Reputation: 3629
Consider the the data frame df
which contains the column location
.
df <- structure(
list(location = c("International Society for Horticultural Science (ISHS), Leuven, Belgium",
"International Society for Horticultural Science (ISHS), Leuven, Belgium",
"White House, Jodhpur, India", "Crop Science Society of the Philippines, College, Philippines",
"Crop Science Society of the Philippines, College, Philippines",
"Institute of Forest Science, Kangwon National University, Kangwon, Korea Republic")),
.Names = "location",
row.names = c(NA, -6L),
class = "data.frame")
I was trying to extract the address
from location
. The address
should contain the string of words that are separated by the last comma.
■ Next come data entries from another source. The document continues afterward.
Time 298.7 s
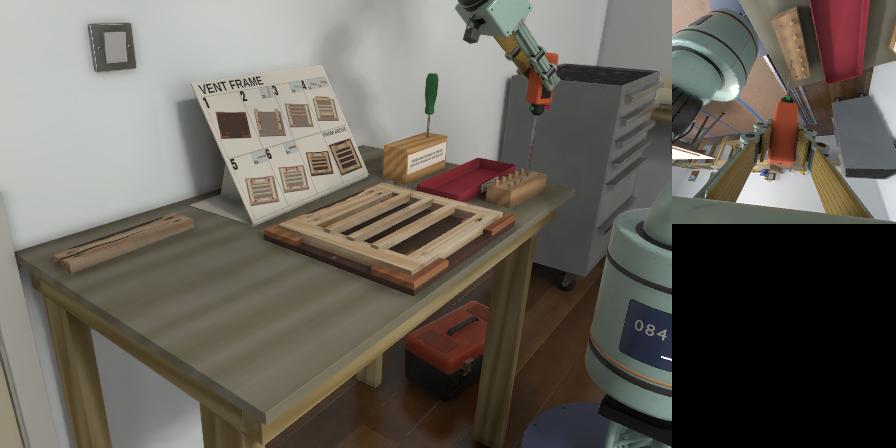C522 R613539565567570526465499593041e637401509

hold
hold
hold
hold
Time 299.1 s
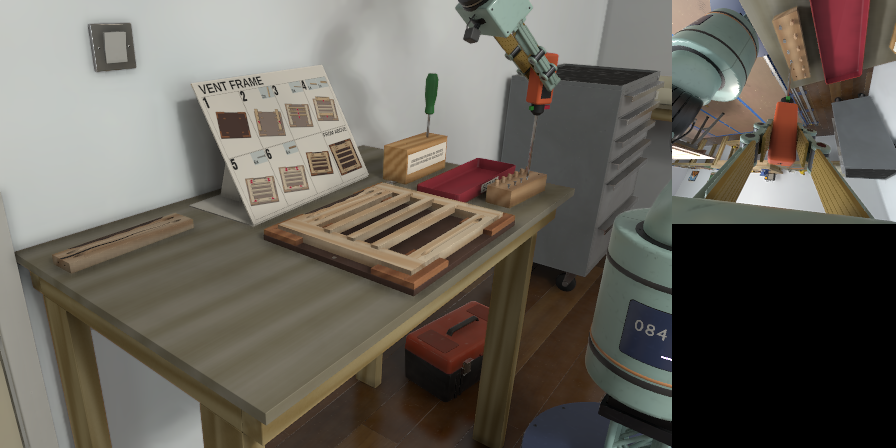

How do I do this? I have been trying to learn regular expressions but my knowledge is not up to par. Here is what I tried:
library(tidyverse)
df %>% mutate(address = str_extract(location, "[:alpha:]+$")) %>% select(address)
This outputs
# address
# 1 Belgium
# 2 Belgium
# 3 India
# 4 Philippines
# 5 Philippines
# 6 Republic
Here is my desired output:
# address
# 1 Leuven, Belgium
# 2 Leuven, Belgium
# 3 Jodhpur, India
# 4 College, Philippines
# 5 College, Philippines
# 6 Kangwon, Korea Republic
Upvotes: 1
Views: 838
Reputation: 389335
Like you even my knowledge of regex is not up to par. So after trying to find out different ways to do it in regex, I gave up and use the traditional approach.
sapply(strsplit(df$location, ","), function(x) paste0(tail(x, 2), collapse = ","))
#[1] " Leuven, Belgium" " Leuven, Belgium"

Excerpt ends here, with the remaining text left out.